Why do you need this?
> public abstract int read (char ch[], int start, int count)
> throws SAXException;
> }
>
> (Where SAXException is, in the Java version, a direct and unmodified
> subclass of java.io.IOException). The result of either method is -1
> if there are no characters left to read; otherwise, it is a UTF-16
> character value for the first, and the number of characters read for
> the second.
>
> The advantage of using SAXCharacterStream is that behaviour over CORBA
> (or, I suppose, DCOM) is now well-defined. The disadvantage is
> another bloody interface.
>
> I had also written a SAXByteStream, but then I started wondering why
> we really need it -- information coming from a database, for example,
> or from a buffer should already be in characters, not in raw bytes
> (and in Java, at least, it is simply to wrap a Reader around any
> InputStream when necessary -- I expect that other languages will have
> good internationalisation support soon).
>
> Can anyone put forward a convincing case for having a standard SAX
> method parsing from a raw byte stream (remembering that
> implementations can always extend the SAXParser interface themselves
> for special requirements)?
You would be biasing SAX towards implementations that work internally by
converting into UTF-16 and then parsing. Not all parsers work like this
and it is not the most efficient way to write a parser. My parsers work
directly on a stream of bytes and don't convert to a character stream
first. That's one reason why they are faster than other parsers. In
fact the way I would implement support for a SAXCharacterStream is to
wrap an InputStream around it to turn it into a sequence of bytes.
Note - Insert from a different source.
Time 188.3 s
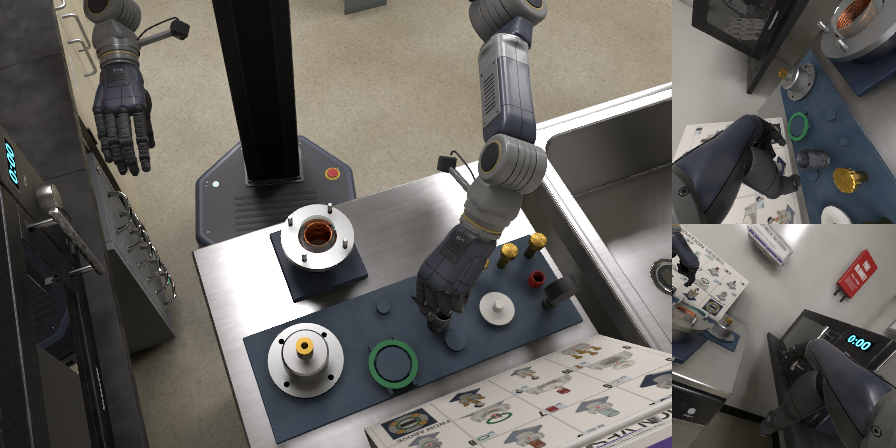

XML implementations may well provide their own machinery for converting
from bytes to characters. The system provided facilties (as in Java)
are in practice often slow, buggy (lacking surrogate support for
example), with inconsistences between platforms. By providing only
SAXCharacterStream you would be preventing users from taking advantage
of this machinery when not reading from a URL.
Another reason is that the XML defined mechanisms for specification of
the encoding (with the encoding declaration and auto-detection of
encodings) would not be available when reading from a stream.
Yet another issue is that the XML spec specifies how to parse byte
streams not character streams. When you try to infer from it how to
parse character streams, issues arise like treatment of the byte order
mark and encoding declaration which are not defined by the XML spec.
I think SAX is getting way too complicated and these should be left out
for now. If you are going to have only one it should be SAXByteStream
not SAXCharacterStream.
James